PMs: "We don't care."

Devs: [check documents into the source tree anyway, and write a mirroring script to copy the things to SharePoint]

PMs: "Stop that."

Devs: "We don't care."

The right answer is, of course, to fire the damned PMs who serially insist on a crappy excuse for a version control system despite everyone else pushing back and saying that it sucked hard. Only saw that happen a couple of times.

I wonder if SharePoint has a future in Microsoft's strategy re-alignment.

SharePoint (evolved as Office Server) is a beast of software and many awkward engineering & design choices from the 2003 era are still visible to the end user. And I am not even touching the XHTML tabled based layout with thousands of CSS rules, Silverlight & ActiveX controls, bad WebDAV support, "SharePoint Groups", low soft & hard limits for file size, file count in folders, etc.

It has of course also it good values for companies. Like the Office integration, the Office ribbon UI and some document management options that are missing from Windows Explorer thanks to the failed attempt to release WinFS in the Longhorn era.

Microsoft also discontinued InfoPath, the WYSIWYG form designer that is part of Office 2003-2013 and the InfoPath form services hosted on top of SharePoint: http://en.wikipedia.org/wiki/Microsoft_InfoPath

Will Microsoft rewrite (or refactor) SharePoint and its form services from the ground up? Or will SharePoint 2015(?) be a rehashed v2013? And will Windows 9 come with an improved Explorer and NTFS/ReFS with better document management capabilities like that were planned for WinFS or "Microsoft Semantic Engine"?
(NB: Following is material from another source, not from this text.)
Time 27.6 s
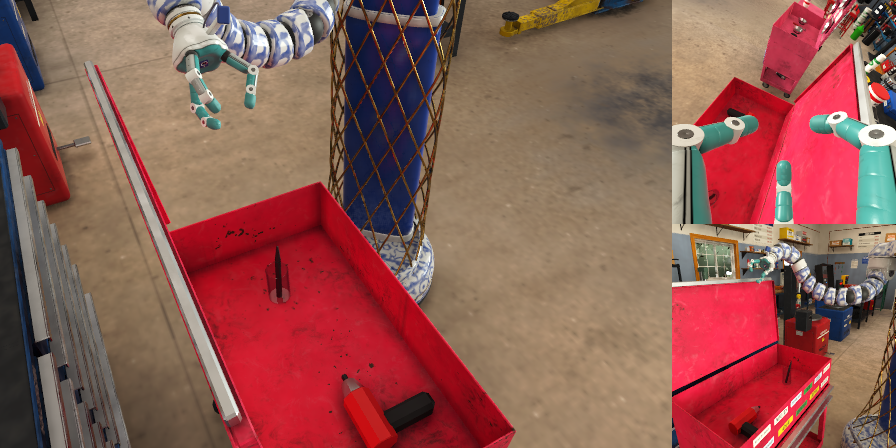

I suspect the curse of backwards compatibility might cause a problem - there are so many systems that have dependencies on SharePoint (including a lot of Microsoft's own products). I found this page the other day which talks about the non-trivial process of picking the right API for talking to SharePoint:


The diagram trying to explain how the different APIs relate is a pretty good visualization of the problems that anyone trying to refactor SharePoint would face.

It is widely known that 2013 will be the last version of SharePoint. Everything will be an incremental upgrade from now on with customisations decoupled from SharePoint through 'Apps' working off web services.

At SharePoint Conference 2014 the product team specifically announced that there will be a SharePoint vNext released on-premises, released in the summer of 2015, presumably to be named SharePoint 2016.

Apps are being pushed hard for all customizations so as to decouple code from the "core" of SharePoint so as to allow for a better upgrade strategy.

That being said, I do see Yammer as replacing a lot of functionality within SharePoint over the next 2-3 years, but I believe SharePoint as a product (especially as it relates to document management and search) will continue to exist for at least another 4-5 years.

>> Will Microsoft rewrite (or refactor) SharePoint and its form services from the ground up? Or will SharePoint 2015(?) be a rehashed v2013? And will Windows 9 come with an improved Explorer and NTFS/ReFS with better document management capabilities like that were planned for WinFS or "Microsoft Semantic Engine"?

It would be better to build something on top of Outlook and Onenote. New file systems will only be useful if the metadata survives email which would require email integration anyway.

The first version of Sharepoint was a portal server built on Outlook/Exchange. http://en.wikipedia.org/wiki/Sharepoint#History

Another product team pages evolved from Frontpage server extension. Both products merged to what is known as Sharepoint 2003.

Most of the functionallity is still in Outlook client. You can also sync Sharepoint sites with Outlook and access your document libraries offline.

You'll be pleased to know that the work item side of Team Foundation appears to be based on SharePoint and they're heavily marketing that at the moment.

Kill me now.

I work in a drawing office at engineering firm that uses Sharepoint. I wish I could even get anyone to acknowledge that there are such things as versions of files. Our backups are destroyed after 72 hours "to save space", emails are copied manually from Outlook to "emails sent" and "emails received" folders in sharepoint.

The cluelessness and lack of interest from either the IT dept. or anyone really drives me crazy. I just get shoulder shrugs from colleagues when I tell them magical tales from the distant lands of version control.

There's may be a case for pushing hard but I'm leaving in September.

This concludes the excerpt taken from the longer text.